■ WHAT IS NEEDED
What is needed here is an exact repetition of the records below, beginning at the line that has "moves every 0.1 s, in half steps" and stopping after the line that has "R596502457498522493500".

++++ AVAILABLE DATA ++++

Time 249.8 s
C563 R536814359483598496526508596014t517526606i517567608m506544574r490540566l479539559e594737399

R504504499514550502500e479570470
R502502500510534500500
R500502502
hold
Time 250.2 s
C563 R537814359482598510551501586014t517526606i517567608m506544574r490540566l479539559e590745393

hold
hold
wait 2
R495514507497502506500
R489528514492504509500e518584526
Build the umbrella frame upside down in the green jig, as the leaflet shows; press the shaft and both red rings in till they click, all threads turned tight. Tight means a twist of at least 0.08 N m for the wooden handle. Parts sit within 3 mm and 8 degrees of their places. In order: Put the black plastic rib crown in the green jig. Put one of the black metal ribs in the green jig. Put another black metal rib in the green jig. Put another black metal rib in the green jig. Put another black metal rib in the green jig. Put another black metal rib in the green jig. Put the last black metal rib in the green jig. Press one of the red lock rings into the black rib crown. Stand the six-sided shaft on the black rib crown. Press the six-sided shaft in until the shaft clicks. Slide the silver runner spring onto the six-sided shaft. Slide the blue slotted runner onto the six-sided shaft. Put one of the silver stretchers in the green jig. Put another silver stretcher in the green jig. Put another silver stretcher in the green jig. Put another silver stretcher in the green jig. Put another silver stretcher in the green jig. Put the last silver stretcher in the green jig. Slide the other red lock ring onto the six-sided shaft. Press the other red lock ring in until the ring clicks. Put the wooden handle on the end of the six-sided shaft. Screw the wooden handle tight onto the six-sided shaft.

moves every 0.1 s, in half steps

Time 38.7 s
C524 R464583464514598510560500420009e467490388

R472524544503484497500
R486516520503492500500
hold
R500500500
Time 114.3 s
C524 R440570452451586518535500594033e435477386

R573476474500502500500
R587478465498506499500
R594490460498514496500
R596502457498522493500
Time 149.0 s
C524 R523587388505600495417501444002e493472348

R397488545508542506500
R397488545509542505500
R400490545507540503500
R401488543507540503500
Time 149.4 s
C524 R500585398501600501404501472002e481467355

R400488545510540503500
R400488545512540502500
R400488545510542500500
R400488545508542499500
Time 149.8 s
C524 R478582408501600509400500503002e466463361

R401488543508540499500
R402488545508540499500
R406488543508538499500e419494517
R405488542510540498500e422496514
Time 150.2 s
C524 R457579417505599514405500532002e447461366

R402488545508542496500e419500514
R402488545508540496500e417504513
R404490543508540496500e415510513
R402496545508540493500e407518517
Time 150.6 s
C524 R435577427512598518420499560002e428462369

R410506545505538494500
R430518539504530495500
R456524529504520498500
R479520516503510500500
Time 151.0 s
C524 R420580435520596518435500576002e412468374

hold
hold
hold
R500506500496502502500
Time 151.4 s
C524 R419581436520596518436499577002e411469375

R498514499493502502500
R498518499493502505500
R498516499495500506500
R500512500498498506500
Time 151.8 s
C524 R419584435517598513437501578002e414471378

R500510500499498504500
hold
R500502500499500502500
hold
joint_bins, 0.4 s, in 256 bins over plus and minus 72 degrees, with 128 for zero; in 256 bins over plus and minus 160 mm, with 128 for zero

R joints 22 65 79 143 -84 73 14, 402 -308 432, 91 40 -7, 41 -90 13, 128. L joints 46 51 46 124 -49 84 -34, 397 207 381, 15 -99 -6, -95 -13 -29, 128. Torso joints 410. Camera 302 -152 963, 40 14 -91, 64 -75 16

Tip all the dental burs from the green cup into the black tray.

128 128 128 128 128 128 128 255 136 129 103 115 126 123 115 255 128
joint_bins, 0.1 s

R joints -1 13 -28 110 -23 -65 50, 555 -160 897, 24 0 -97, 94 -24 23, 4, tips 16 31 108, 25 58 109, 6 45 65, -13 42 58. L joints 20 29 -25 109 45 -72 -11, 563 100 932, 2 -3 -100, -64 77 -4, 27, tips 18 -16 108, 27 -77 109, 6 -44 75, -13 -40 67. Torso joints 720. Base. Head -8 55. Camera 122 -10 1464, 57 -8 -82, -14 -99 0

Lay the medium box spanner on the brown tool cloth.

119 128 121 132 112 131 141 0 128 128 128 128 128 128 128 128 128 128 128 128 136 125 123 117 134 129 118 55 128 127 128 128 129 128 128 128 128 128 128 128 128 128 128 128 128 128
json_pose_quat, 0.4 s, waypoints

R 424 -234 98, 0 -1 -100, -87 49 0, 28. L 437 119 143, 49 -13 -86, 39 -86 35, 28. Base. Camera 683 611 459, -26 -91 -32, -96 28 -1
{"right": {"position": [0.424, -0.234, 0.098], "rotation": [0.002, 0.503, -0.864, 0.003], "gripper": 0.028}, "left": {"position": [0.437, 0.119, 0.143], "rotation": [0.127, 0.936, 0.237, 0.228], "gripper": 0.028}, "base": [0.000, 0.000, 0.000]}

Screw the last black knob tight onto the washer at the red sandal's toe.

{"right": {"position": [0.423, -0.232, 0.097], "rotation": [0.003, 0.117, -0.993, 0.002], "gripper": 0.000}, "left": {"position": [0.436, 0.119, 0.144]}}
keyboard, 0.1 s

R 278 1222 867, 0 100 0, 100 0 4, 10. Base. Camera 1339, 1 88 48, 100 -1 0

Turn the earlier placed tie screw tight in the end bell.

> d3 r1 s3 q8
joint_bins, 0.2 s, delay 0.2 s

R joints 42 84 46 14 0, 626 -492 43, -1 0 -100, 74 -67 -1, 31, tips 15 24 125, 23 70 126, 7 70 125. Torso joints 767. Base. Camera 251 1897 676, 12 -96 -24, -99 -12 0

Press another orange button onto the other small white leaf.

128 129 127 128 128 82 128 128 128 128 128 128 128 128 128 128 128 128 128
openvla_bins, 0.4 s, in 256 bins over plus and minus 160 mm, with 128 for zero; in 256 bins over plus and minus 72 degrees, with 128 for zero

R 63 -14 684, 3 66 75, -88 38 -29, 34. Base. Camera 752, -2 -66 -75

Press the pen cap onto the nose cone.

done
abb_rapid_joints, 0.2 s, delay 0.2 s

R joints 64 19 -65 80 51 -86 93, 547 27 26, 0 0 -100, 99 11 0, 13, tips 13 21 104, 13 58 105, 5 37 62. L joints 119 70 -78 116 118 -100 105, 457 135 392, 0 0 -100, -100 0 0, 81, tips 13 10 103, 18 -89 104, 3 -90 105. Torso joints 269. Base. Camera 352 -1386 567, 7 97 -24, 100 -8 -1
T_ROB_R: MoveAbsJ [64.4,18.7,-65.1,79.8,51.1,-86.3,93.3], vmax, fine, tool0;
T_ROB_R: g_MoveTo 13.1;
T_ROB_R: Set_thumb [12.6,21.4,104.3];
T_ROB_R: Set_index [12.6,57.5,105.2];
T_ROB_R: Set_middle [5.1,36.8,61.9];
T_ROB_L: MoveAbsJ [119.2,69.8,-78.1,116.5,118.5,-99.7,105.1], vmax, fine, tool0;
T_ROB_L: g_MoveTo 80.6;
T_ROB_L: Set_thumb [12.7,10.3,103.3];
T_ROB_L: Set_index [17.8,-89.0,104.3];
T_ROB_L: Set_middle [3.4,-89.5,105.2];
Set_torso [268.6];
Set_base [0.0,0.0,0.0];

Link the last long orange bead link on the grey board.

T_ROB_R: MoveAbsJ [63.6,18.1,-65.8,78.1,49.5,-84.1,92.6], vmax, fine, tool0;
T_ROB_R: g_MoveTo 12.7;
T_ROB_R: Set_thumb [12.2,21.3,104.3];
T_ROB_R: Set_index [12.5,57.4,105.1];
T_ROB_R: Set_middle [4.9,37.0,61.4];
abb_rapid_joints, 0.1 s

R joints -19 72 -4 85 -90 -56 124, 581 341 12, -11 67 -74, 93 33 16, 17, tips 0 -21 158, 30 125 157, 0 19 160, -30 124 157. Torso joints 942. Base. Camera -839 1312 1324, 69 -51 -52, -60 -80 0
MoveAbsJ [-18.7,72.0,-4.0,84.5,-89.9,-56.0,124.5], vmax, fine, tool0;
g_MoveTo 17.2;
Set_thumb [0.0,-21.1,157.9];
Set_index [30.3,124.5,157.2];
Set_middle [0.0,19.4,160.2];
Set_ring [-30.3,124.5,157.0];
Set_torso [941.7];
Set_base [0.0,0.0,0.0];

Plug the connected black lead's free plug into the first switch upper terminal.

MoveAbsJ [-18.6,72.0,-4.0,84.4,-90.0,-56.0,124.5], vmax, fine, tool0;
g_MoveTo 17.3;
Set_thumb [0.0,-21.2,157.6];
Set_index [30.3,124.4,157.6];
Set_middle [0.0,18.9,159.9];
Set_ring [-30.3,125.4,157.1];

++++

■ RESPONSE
moves every 0.1 s, in half steps

Time 38.7 s
C524 R464583464514598510560500420009e467490388

R472524544503484497500
R486516520503492500500
hold
R500500500
Time 114.3 s
C524 R440570452451586518535500594033e435477386

R573476474500502500500
R587478465498506499500
R594490460498514496500
R596502457498522493500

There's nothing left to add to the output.